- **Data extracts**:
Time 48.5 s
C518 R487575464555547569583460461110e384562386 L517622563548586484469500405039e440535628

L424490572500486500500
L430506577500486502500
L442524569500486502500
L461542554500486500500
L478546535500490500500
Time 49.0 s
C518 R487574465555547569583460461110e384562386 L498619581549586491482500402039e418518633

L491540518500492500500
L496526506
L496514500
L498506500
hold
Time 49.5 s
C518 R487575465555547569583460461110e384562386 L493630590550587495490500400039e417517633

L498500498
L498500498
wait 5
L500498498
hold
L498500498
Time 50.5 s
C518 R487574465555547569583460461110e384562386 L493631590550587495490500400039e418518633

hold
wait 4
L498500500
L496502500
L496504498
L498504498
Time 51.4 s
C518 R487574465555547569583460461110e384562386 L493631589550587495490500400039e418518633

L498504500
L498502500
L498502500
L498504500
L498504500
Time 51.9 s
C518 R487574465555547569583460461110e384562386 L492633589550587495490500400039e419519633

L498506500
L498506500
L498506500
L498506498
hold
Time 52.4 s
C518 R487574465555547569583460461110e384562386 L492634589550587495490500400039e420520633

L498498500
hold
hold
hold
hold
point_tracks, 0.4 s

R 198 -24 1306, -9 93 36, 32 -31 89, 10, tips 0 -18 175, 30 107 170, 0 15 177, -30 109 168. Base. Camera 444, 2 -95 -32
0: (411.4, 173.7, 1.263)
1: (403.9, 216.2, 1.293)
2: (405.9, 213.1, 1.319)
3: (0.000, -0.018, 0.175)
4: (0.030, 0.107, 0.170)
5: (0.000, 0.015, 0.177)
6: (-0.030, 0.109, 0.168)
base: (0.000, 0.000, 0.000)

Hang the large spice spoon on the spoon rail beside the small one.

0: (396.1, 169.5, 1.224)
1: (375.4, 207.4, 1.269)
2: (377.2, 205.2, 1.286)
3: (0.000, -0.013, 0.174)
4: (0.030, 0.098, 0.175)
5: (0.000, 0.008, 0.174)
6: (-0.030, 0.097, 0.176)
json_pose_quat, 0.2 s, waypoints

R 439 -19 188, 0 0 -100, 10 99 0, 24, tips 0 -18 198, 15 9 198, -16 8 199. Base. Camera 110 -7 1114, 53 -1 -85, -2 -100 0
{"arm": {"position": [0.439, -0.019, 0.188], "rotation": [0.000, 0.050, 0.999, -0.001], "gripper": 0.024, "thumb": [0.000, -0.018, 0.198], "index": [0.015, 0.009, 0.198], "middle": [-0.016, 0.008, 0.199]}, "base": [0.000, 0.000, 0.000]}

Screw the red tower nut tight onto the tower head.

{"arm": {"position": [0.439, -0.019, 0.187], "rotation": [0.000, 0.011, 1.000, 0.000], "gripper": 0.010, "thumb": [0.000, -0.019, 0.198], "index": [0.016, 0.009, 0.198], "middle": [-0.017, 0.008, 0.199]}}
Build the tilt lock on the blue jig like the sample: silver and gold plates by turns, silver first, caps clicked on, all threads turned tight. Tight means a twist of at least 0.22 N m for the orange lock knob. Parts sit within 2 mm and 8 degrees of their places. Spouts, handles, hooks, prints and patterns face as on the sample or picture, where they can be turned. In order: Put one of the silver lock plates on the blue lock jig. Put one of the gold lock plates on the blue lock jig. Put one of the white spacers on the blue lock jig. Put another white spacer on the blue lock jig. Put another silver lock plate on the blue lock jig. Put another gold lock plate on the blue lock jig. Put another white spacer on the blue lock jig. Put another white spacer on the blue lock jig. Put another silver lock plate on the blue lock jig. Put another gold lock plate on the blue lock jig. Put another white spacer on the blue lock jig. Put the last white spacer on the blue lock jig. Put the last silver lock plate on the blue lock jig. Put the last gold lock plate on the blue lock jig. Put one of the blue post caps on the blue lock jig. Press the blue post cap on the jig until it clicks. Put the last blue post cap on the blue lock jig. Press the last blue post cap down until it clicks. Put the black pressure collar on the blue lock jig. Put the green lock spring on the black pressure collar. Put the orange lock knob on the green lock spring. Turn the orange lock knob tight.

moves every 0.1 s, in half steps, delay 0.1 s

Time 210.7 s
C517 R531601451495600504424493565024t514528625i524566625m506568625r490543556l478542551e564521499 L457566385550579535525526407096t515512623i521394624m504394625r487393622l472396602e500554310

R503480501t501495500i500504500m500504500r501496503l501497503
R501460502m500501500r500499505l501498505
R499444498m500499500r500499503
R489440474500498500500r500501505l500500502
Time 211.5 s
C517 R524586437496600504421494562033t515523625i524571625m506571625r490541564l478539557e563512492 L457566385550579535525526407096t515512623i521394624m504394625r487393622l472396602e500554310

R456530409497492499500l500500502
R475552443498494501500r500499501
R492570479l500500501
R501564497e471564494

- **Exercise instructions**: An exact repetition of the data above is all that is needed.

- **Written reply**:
Time 48.5 s
C518 R487575464555547569583460461110e384562386 L517622563548586484469500405039e440535628

L424490572500486500500
L430506577500486502500
L442524569500486502500
L461542554500486500500
L478546535500490500500
Time 49.0 s
C518 R487574465555547569583460461110e384562386 L498619581549586491482500402039e418518633

L491540518500492500500
L496526506
L496514500
L498506500
hold
Time 49.5 s
C518 R487575465555547569583460461110e384562386 L493630590550587495490500400039e417517633

L498500498
L498500498
wait 5
L500498498
hold
L498500498
Time 50.5 s
C518 R487574465555547569583460461110e384562386 L493631590550587495490500400039e418518633

hold
wait 4
L498500500
L496502500
L496504498
L498504498
Time 51.4 s
C518 R487574465555547569583460461110e384562386 L493631589550587495490500400039e418518633

L498504500
L498502500
L498502500
L498504500
L498504500
Time 51.9 s
C518 R487574465555547569583460461110e384562386 L492633589550587495490500400039e419519633

L498506500
L498506500
L498506500
L498506498
hold
Time 52.4 s
C518 R487574465555547569583460461110e384562386 L492634589550587495490500400039e420520633

L498498500
hold
hold
hold
hold
point_tracks, 0.4 s

R 198 -24 1306, -9 93 36, 32 -31 89, 10, tips 0 -18 175, 30 107 170, 0 15 177, -30 109 168. Base. Camera 444, 2 -95 -32
0: (411.4, 173.7, 1.263)
1: (403.9, 216.2, 1.293)
2: (405.9, 213.1, 1.319)
3: (0.000, -0.018, 0.175)
4: (0.030, 0.107, 0.170)
5: (0.000, 0.015, 0.177)
6: (-0.030, 0.109, 0.168)
base: (0.000, 0.000, 0.000)

Hang the large spice spoon on the spoon rail beside the small one.

0: (396.1, 169.5, 1.224)
1: (375.4, 207.4, 1.269)
2: (377.2, 205.2, 1.286)
3: (0.000, -0.013, 0.174)
4: (0.030, 0.098, 0.175)
5: (0.000, 0.008, 0.174)
6: (-0.030, 0.097, 0.176)
json_pose_quat, 0.2 s, waypoints

R 439 -19 188, 0 0 -100, 10 99 0, 24, tips 0 -18 198, 15 9 198, -16 8 199. Base. Camera 110 -7 1114, 53 -1 -85, -2 -100 0
{"arm": {"position": [0.439, -0.019, 0.188], "rotation": [0.000, 0.050, 0.999, -0.001], "gripper": 0.024, "thumb": [0.000, -0.018, 0.198], "index": [0.015, 0.009, 0.198], "middle": [-0.016, 0.008, 0.199]}, "base": [0.000, 0.000, 0.000]}

Screw the red tower nut tight onto the tower head.

{"arm": {"position": [0.439, -0.019, 0.187], "rotation": [0.000, 0.011, 1.000, 0.000], "gripper": 0.010, "thumb": [0.000, -0.019, 0.198], "index": [0.016, 0.009, 0.198], "middle": [-0.017, 0.008, 0.199]}}
Build the tilt lock on the blue jig like the sample: silver and gold plates by turns, silver first, caps clicked on, all threads turned tight. Tight means a twist of at least 0.22 N m for the orange lock knob. Parts sit within 2 mm and 8 degrees of their places. Spouts, handles, hooks, prints and patterns face as on the sample or picture, where they can be turned. In order: Put one of the silver lock plates on the blue lock jig. Put one of the gold lock plates on the blue lock jig. Put one of the white spacers on the blue lock jig. Put another white spacer on the blue lock jig. Put another silver lock plate on the blue lock jig. Put another gold lock plate on the blue lock jig. Put another white spacer on the blue lock jig. Put another white spacer on the blue lock jig. Put another silver lock plate on the blue lock jig. Put another gold lock plate on the blue lock jig. Put another white spacer on the blue lock jig. Put the last white spacer on the blue lock jig. Put the last silver lock plate on the blue lock jig. Put the last gold lock plate on the blue lock jig. Put one of the blue post caps on the blue lock jig. Press the blue post cap on the jig until it clicks. Put the last blue post cap on the blue lock jig. Press the last blue post cap down until it clicks. Put the black pressure collar on the blue lock jig. Put the green lock spring on the black pressure collar. Put the orange lock knob on the green lock spring. Turn the orange lock knob tight.

moves every 0.1 s, in half steps, delay 0.1 s

Time 210.7 s
C517 R531601451495600504424493565024t514528625i524566625m506568625r490543556l478542551e564521499 L457566385550579535525526407096t515512623i521394624m504394625r487393622l472396602e500554310

R503480501t501495500i500504500m500504500r501496503l501497503
R501460502m500501500r500499505l501498505
R499444498m500499500r500499503
R489440474500498500500r500501505l500500502
Time 211.5 s
C517 R524586437496600504421494562033t515523625i524571625m506571625r490541564l478539557e563512492 L457566385550579535525526407096t515512623i521394624m504394625r487393622l472396602e500554310

R456530409497492499500l500500502
R475552443498494501500r500499501
R492570479l500500501
R501564497e471564494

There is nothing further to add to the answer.